BMC Medical Ethics 19 (1):75 (2018)
Abstract |
In most socialised health systems there are formal processes that manage resource scarcity and determine the allocation of funds to health services in accordance with their priority. In this analysis, part of a larger qualitative study examining the ethical issues entailed in doctors’ participation as technical experts in priority setting, we describe the values and ethical commitments of doctors who engage in priority setting and make an empirically derived contribution towards the identification of an ethical framework for doctors’ macroallocation work. We conducted semi-structured interviews with 20 doctors, each of whom participated in macroallocation at one or more levels of the Australian health system. Our sampling, data-collection, and analysis strategies were closely modelled on grounded moral analysis, an iterative empirical bioethics methodology that employs contemporaneous interchange between the ethical and empirical to support normative claims grounded in practice. The values held in common by the doctors in our sample related to the domains of personal ethics, justice, and practices of argumentation.
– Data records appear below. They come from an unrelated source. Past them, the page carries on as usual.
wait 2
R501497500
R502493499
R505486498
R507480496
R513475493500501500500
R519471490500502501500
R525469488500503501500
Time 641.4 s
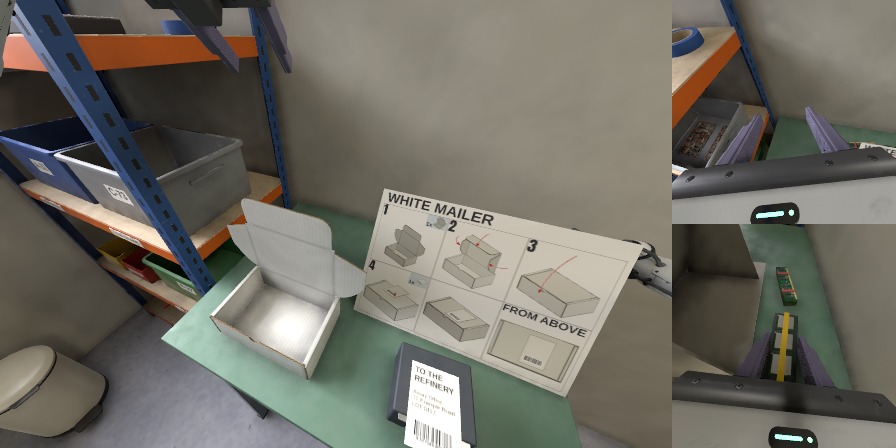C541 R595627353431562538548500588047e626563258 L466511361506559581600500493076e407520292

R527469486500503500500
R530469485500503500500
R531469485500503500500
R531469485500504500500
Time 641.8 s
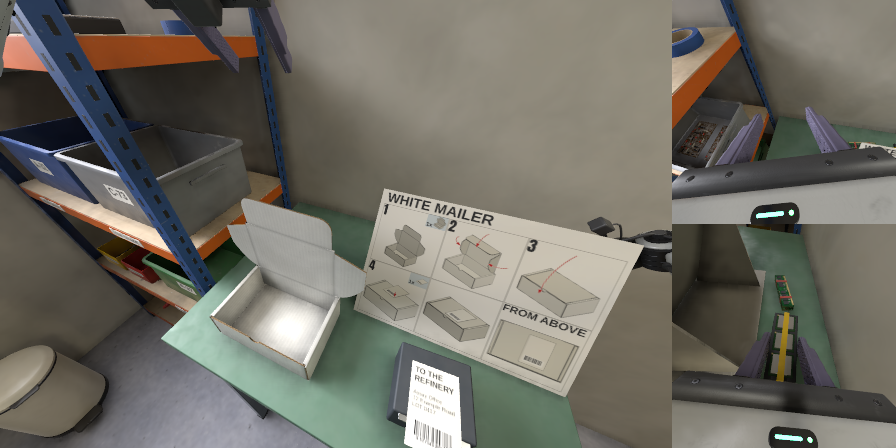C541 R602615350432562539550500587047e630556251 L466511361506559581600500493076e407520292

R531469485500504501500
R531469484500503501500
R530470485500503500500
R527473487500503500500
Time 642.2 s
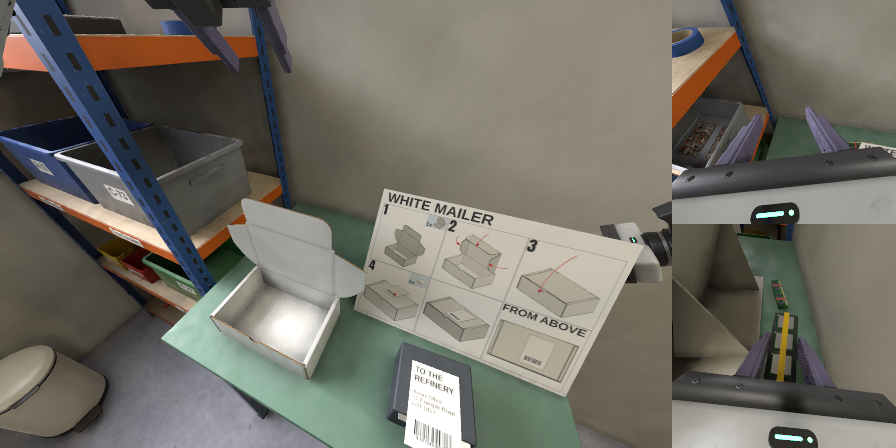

Applying the principles of grounded moral analysis, we identified that our participants’ ideas of the good in macroallocation and their normative insights into the practice were strongly aligned with the three levels of Paul Ricoeur’s ‘little ethics’: ‘aiming at the “good life” lived with and for others in just institutions’. Our findings suggest new ways of understanding how doctors’ values might have procedural and substantive impacts on macroallocation, and challenge the prevailing assumption that doctors in this milieu are motivated primarily by deontological considerations. Our empirical bioethics approach enabled us to identify an ethical framework for medical work in macroallocation that was grounded in the values and ethical intuitions of doctors engaged in actions of distributive justice. The concordance between Ricoeur’s ‘little ethics’ and macroallocation practitioners’ experiences, and its embrace of mutuality, suggest that it has the potential to guide practice, support ethical reflection, and harmonise deliberative practices amongst actors in macroallocation generally.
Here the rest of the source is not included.